Your waitress has small eyes, leaves salsa,

a large basket of chips. Excessive, you think,

as you eat alone, flipping through phone-sex ads

in a free weekly. Invisible points, too, hold weight,

these dark matters you refuse to acknowledge,


even in measured safety. You can’t remember

why Scorpio rises as Orion sets. The Giant

reduced to a belt. Dried mythology gives seed

to words, their stories sloughed—narcissism,

panic, aphrodisiac, pandemonium and mercury.


(Originally appeared in the American Poetry Journal, Winter/Spring 2006)





Lost Anecdote from the Pages of Vasari

Spring cleaning in Baltimore always involved

a yellow bucket sloshing with soapy water


and a rag recognized as the tattered remains

of my father’s bowling shirt, circa 1973.


I would be sent to the front of the house

on the first warm day of shorts


and no socks to wipe the marble steps.

It was also springtime, I would learn years later,


when Michelangelo would visit Carrara and lay

his head on recently quarried blocks. I wiped away


city grime, crushed berries, the dried paste

of bird mess. The stonecutters claim he listened


for cobwebbed whispers, ran his thick fingers

over mineral veins swirled within rock. I was


always amazed at how the marble would hold

the imprint of a leaf dropped in autumn and pressed


into a smudge by a winter of rain. If the tale is true

and the statues did indeed call out to be released


from their stone, imagine the Florentine

walking down East Pratt Street, hundreds of fat cherubs


trapped in the stoops, crying out to the Master as we sit

on their heads, resting cans of beer on their rumps.


(Originally appeared in Pif Magazine, May 2001)





Pyx

That smaller vessel of gold, or silver-gilt, in which the Eucharist is commonly carried to the sick.

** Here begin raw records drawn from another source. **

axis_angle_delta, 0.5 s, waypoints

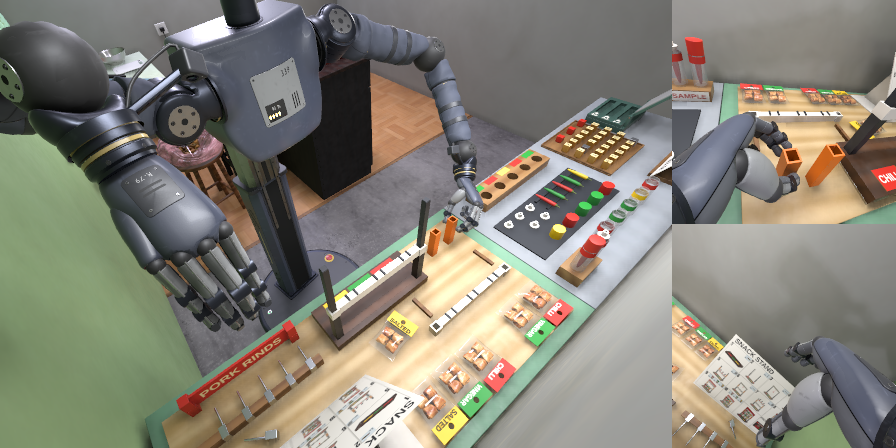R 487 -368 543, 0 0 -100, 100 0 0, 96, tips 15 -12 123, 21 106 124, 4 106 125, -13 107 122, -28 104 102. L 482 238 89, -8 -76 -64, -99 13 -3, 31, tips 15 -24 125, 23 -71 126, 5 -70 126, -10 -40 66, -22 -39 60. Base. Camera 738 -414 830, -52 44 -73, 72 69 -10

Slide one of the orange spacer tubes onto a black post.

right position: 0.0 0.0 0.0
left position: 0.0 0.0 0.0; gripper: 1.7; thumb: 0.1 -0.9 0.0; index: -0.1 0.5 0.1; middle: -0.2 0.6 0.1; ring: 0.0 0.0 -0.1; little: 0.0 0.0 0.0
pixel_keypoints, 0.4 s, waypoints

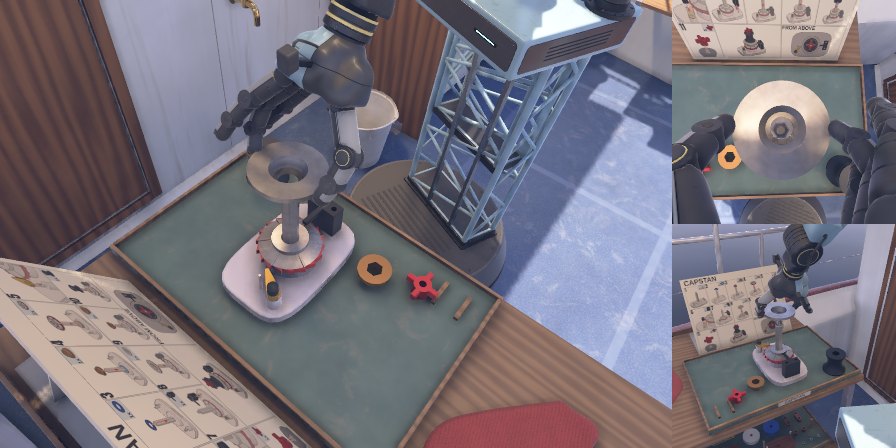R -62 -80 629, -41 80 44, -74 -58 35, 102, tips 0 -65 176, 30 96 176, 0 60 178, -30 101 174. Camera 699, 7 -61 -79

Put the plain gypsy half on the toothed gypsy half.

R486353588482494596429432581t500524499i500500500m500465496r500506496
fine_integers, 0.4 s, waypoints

- The Catholic Encyclopedia, Volume XII

At one time a cup suspended

by a chain above the alter,

pulling eyes upward as though


it could condense the dust of Christ

from a cloud of incense. I don’t

believe in saints, but keep Christopher


taped to the windshield as I drive

to the nursing home. A priest will

keep it tucked in a silk pouch hung


around his neck, the weight becoming

a sacred heart that sits against

his own.


If you had a slice

of god’s flesh – thin,

pungent with the fish

the Galileans

caught, the fish that hell

could not digest – what

jewel box would you deem

fit to contain it?


To me it resembles


the disk of tobacco my brother

kept tucked in the back pocket

of his favorite pair of blue jeans,


a circle relic imbedded

in the fabric. It’s always strange,

to see it tossed on my vinyl


passenger seat, as though the Ark

of the Covenant were strapped with

a load of beach towels to the roof


of a burgundy station wagon;

children in the backseat singing

as the sun tints red to their cheeks,


coconut lotion, the sand dunes

spilling onto the road, dust grains

on highway blacktop shimmering.


(Originally appeared in the chapbook, Panning the Sky, 2003)




On Cross Street

At this three-story restaurant the sun-

dried tomatoes are soft on the teeth,

and the windows overlook long trenches


of rowhomes where parents still spank

their children and keep opened cans

of condensed milk in the fridge. I forgot


we lived on this street, back when love was

watching seagulls pick through the garbage.

You wanted something real, my lung on the table,


unfolded like a wet towel, cork particles

in the wine. Below us, gardens furrow

the thin yards between cracked slabs


of pavement. Cucumber kidneys hang

from the fences, a plastic Blessed Mother

spreads her arms over a purple eggplant heart.